The Lived Experience of Women Returning to Work after Breast CancerMaggi Banning1*, and Elizabeth Griffths2
- *Corresponding Author:
- Maggi Banning
School of Health Sciences and Social Care
Brunel University, Uxbridge, Middlesex, England
E-mail: [email protected]
Received date: April 08, 2014; Accepted date: May 08, 2014; Published date: May 15, 2014
Citation: Maggi B, Elizabeth G (2014) The Lived Experience of Women Returning to Work after Breast Cancer. Occup Med Health Aff 2:159. doi: 10.4172/2329-6879.1000159
Copyright: © 2014 Banning M, et al. This is an open-access article distributed under the terms of the Creative Commons Attribution License, which permits unrestricted use, distribution, and reproduction in any medium, provided the original author and source are credited.

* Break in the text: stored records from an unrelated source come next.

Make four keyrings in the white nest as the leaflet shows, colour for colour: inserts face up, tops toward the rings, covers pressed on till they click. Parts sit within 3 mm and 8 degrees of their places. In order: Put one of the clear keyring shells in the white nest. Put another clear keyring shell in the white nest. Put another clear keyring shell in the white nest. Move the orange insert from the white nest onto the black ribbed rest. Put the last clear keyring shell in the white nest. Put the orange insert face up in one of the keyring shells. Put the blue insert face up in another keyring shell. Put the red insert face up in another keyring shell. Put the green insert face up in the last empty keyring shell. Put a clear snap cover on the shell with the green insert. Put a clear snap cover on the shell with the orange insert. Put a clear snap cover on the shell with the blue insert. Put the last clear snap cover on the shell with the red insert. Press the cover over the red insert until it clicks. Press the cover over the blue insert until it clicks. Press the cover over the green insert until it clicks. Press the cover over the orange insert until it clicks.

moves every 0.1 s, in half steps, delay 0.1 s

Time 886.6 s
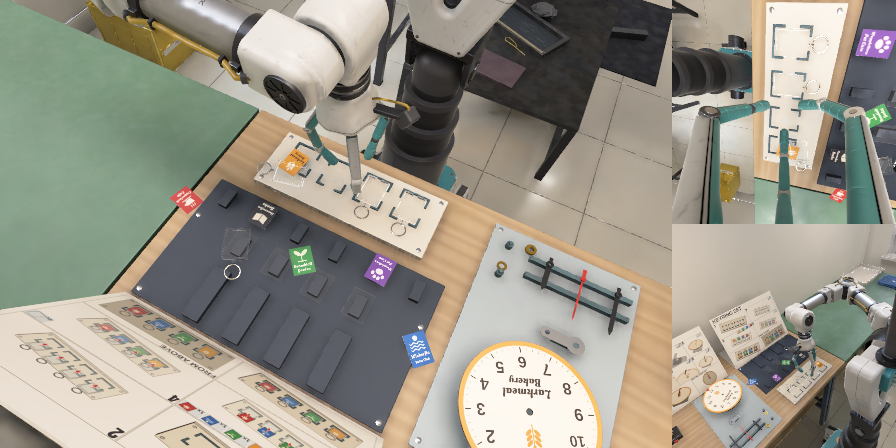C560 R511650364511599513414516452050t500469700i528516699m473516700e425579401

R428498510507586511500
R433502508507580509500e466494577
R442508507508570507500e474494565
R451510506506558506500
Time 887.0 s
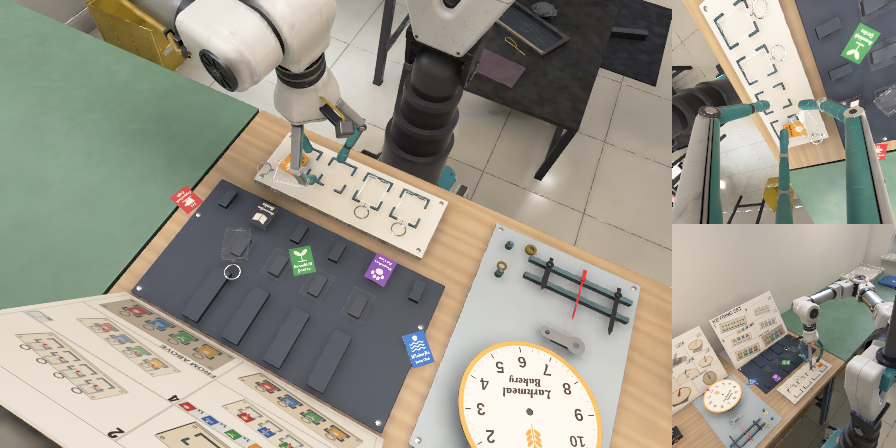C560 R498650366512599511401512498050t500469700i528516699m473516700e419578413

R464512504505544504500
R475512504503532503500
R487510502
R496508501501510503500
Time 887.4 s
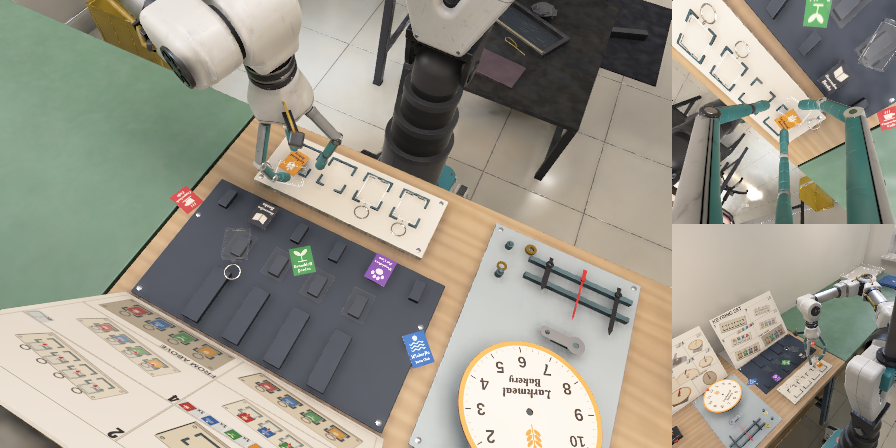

Breast cancer is a global concern and a common cancer in women. Treatment can involve chemotherapy, surgical intervention with possible radiation therapy. Many breast cancer survivors return to work, even though the availability of health care and occupational health services may be limited. This phenomenological study examined the return to work experience of six breast cancer survivors. In-depth, unstructured interviews were undertaken and analysed using an adapted version of Colaizzi’s (1978) approach. Four themes emerged. Women noted that the impact of their disease on their work continued for some time. Some women gained an inner strength to progress their career on return to work. The provision of occupational health services emerged as a positive influence. These findings have implications for occupational health professionals, particularly the importance of positively supporting women so that the breast cancer return to work experience is fully understood.